While most people can name at least one thing in their past they wish they could change, not everyone lets that get them down.

Trish says people who have a strong pattern of regret are often the types who tend to beat themselves up – something she calls the 'inner critic'.

"It's that inner voice pointing out the things that we've done wrong," she says.

"It's supposedly helping us not make the same mistakes again – but it's not always in the most positive way.

"Usually people who have regret will not just have one regret, and it will be [part of] a pattern – at any moment, they will be regretful about something," she says.

"It could be as little as staying up really late last night so they couldn't get up this morning. For some people that would be just like, 'Oh, silly me', but others can really take it to heart. It tends to be a pattern of not feeling like they're empowered in their life."

By contrast, she says, "If someone feels empowered, they don't really have regrets because they see everything that happens as a stepping stone to being more empowered. They feel that they're in control, and if that moment of regret or reflection rolls in, an empowered person will think, 'What can I do to change things?'"

As tempting as it is to look back on the past and think our lives could be better if we'd done things differently, Trish says we can take charge of this unhelpful cycle by learning how to enjoy our lives more in the present.

"I think regret is just another tactic we have for not facing the present," she states.
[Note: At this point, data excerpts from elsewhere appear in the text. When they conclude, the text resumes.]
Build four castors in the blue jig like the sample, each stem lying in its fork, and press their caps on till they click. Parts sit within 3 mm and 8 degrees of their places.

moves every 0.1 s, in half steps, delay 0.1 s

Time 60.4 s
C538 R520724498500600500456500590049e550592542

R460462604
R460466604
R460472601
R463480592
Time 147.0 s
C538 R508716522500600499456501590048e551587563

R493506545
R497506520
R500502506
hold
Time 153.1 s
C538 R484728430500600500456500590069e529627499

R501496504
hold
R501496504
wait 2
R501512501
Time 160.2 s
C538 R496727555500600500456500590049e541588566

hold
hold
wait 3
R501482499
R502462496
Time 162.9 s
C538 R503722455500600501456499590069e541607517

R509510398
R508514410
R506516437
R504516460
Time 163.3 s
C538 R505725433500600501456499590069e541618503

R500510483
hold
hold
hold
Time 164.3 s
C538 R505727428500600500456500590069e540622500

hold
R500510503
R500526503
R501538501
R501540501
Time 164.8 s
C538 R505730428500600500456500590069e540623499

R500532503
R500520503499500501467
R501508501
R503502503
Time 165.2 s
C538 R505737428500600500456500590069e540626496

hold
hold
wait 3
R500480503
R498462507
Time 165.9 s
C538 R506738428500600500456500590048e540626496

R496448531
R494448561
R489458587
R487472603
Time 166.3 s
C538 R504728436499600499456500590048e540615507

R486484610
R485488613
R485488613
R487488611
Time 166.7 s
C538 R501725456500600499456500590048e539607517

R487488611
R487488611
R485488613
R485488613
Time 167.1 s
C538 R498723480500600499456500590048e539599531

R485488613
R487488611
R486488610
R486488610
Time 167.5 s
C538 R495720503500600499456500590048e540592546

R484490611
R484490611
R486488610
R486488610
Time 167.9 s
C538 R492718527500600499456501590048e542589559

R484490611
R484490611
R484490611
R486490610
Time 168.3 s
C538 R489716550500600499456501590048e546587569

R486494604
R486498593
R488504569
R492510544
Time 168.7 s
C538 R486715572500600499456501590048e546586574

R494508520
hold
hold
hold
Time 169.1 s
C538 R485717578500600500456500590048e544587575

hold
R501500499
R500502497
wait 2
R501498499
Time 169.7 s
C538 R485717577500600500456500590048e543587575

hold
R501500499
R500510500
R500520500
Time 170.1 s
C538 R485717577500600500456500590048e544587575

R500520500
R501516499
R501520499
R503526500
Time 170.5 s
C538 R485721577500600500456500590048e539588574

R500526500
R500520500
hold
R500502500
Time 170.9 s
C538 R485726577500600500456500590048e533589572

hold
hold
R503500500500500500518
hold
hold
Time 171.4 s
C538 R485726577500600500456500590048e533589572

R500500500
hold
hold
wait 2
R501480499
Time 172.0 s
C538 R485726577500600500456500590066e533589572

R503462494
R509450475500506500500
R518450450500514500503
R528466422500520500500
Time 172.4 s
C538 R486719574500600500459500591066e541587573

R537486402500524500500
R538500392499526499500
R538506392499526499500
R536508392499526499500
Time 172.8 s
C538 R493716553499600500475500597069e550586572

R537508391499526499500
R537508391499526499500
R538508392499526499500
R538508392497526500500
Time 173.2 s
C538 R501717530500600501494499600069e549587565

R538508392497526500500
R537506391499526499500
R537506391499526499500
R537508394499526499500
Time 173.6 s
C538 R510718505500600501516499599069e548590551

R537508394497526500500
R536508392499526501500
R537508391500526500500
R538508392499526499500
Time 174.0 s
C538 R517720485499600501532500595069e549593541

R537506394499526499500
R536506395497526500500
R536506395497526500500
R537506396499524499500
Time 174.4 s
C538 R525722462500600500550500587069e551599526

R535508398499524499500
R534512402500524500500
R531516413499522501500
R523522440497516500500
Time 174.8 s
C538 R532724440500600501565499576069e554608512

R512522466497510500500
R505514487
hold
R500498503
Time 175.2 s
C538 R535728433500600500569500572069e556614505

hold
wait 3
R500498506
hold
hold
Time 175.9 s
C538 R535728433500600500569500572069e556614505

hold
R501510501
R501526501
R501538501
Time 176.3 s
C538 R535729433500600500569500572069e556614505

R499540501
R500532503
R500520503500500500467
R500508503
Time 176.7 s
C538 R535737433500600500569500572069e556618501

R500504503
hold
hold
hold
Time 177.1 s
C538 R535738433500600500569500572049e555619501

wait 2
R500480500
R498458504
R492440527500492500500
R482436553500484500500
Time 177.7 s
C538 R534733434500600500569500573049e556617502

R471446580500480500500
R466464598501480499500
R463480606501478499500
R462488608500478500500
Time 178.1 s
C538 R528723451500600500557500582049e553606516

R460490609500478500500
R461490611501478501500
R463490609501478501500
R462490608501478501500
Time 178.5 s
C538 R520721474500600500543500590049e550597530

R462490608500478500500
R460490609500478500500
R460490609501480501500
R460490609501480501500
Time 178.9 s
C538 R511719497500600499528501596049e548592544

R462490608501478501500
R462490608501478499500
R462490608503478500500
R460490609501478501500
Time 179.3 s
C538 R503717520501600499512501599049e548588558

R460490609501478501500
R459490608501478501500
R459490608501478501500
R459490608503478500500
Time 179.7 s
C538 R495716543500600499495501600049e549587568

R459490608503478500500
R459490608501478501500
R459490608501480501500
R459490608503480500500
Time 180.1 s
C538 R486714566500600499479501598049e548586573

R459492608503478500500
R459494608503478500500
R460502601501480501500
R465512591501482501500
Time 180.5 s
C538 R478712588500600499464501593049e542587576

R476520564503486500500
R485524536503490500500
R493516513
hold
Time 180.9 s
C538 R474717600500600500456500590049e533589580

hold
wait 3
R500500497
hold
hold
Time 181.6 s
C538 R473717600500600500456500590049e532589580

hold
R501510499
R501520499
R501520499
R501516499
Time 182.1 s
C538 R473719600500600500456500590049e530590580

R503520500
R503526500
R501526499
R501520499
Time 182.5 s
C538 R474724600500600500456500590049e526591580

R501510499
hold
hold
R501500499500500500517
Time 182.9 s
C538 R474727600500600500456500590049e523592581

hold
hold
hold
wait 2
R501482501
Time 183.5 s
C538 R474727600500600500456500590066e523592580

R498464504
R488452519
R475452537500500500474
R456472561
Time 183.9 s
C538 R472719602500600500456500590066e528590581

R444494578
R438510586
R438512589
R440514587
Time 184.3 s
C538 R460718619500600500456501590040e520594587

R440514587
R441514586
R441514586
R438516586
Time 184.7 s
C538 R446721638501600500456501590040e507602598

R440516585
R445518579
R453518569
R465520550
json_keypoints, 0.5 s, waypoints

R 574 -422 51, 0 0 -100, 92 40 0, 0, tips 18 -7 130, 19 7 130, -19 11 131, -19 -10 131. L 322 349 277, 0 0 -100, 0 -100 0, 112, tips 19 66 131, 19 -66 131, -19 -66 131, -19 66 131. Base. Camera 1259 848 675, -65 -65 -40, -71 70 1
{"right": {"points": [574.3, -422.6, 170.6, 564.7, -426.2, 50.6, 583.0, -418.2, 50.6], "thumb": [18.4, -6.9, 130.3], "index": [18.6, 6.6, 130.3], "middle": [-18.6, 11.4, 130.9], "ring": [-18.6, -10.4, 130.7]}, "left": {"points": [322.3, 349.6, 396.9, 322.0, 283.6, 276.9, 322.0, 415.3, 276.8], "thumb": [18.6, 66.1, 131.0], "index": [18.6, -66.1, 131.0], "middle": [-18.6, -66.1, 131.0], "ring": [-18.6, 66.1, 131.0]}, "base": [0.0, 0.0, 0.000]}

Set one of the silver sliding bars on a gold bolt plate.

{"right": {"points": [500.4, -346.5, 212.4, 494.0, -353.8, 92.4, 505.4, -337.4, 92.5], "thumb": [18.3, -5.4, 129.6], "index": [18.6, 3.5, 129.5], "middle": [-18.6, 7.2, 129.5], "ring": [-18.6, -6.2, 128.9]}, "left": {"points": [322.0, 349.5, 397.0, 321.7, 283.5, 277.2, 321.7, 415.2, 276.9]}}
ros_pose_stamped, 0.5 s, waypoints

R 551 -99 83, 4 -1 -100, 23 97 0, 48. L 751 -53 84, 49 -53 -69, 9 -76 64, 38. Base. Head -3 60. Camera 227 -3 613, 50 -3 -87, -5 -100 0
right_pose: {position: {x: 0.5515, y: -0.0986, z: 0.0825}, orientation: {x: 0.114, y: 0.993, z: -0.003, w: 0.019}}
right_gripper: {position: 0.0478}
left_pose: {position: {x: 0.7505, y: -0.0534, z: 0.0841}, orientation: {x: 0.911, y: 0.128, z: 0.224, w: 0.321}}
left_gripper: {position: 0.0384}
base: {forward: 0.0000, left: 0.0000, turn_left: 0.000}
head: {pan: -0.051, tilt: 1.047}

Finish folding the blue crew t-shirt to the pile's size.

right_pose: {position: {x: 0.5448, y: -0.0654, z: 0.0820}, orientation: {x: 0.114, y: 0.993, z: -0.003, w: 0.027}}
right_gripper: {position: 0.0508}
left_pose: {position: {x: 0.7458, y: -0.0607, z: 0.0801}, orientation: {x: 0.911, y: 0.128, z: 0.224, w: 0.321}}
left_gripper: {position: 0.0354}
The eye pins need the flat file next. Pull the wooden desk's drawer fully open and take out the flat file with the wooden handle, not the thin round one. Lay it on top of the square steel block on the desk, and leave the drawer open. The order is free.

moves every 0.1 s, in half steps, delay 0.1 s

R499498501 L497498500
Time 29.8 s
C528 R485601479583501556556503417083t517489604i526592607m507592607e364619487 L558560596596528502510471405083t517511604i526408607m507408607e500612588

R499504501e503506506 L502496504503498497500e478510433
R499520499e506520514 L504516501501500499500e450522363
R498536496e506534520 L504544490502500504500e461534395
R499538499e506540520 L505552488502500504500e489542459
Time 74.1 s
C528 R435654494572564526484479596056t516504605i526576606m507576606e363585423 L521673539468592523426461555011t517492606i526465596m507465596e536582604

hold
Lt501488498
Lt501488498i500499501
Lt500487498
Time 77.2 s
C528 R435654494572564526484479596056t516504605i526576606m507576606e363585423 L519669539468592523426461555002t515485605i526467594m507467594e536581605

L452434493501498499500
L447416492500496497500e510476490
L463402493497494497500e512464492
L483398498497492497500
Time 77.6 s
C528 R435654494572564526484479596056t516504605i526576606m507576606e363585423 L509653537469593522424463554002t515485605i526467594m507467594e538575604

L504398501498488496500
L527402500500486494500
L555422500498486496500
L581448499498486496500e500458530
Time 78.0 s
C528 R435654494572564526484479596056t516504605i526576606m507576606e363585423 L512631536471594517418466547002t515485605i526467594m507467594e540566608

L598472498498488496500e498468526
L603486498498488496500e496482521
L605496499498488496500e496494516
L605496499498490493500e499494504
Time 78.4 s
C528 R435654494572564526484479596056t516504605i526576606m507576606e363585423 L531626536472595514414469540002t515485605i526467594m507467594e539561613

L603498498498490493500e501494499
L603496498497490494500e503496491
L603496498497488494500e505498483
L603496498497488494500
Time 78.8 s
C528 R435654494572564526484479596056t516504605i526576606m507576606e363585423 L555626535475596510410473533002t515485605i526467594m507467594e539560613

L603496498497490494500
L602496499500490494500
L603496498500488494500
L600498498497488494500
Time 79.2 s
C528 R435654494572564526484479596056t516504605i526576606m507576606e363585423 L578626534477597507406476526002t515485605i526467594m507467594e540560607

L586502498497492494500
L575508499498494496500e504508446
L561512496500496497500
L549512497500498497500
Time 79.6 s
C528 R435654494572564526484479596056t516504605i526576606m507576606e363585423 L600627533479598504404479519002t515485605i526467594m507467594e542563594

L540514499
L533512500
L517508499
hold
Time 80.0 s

"It's easy to go, 'It was so fantastic with that boyfriend when I was 23', but there was a reason it didn't work out. It's hard to be present because when things are painful, you have to face them. It's really easy to click into the 'grass is greener' scenario.

"There's no way that we can make changes without going into whatever is in the present that we're trying to avoid."

How to change your perspective of regret

Changing your perspective can help you change the way you feel about your past, Trish says.

"Regret is very much about all the negative stuff that you see as having been done," she explains.

"It's really important to balance it with looking at all the positives. What were the good things that came out of what happened? What were the good things that you learned about yourself? What were the positive outcomes and aspects from it?

"Try and see it in a fuller picture. It's not to say that the negative stuff wasn't there but we're wanting to see it in a more whole picture."

Psychologist Marny Lishman says we should hold some compassion towards ourselves for not knowing then what we know now.

"We need to remember that we make decisions in moments in time with what information we have at the time," she says.

"Hindsight is a wonderful thing, but it's easier to look back on life and say we would do it differently when we have more information to go on."

Quick ways to reframe regret

Psychologist Marny Lishman's tips for approaching regret:

  • Ask yourself, what can you learn from that experience so you can apply the learnings in your life now?

  • Be kind to yourself – you did what you could at the time with what you knew at the time.

  • Realise that often it's not too late to rectify some situations, and make them right. It might be recontacting people or undertaking a ritual.

  • Talk to a psychologist to help you process and reframe some past events.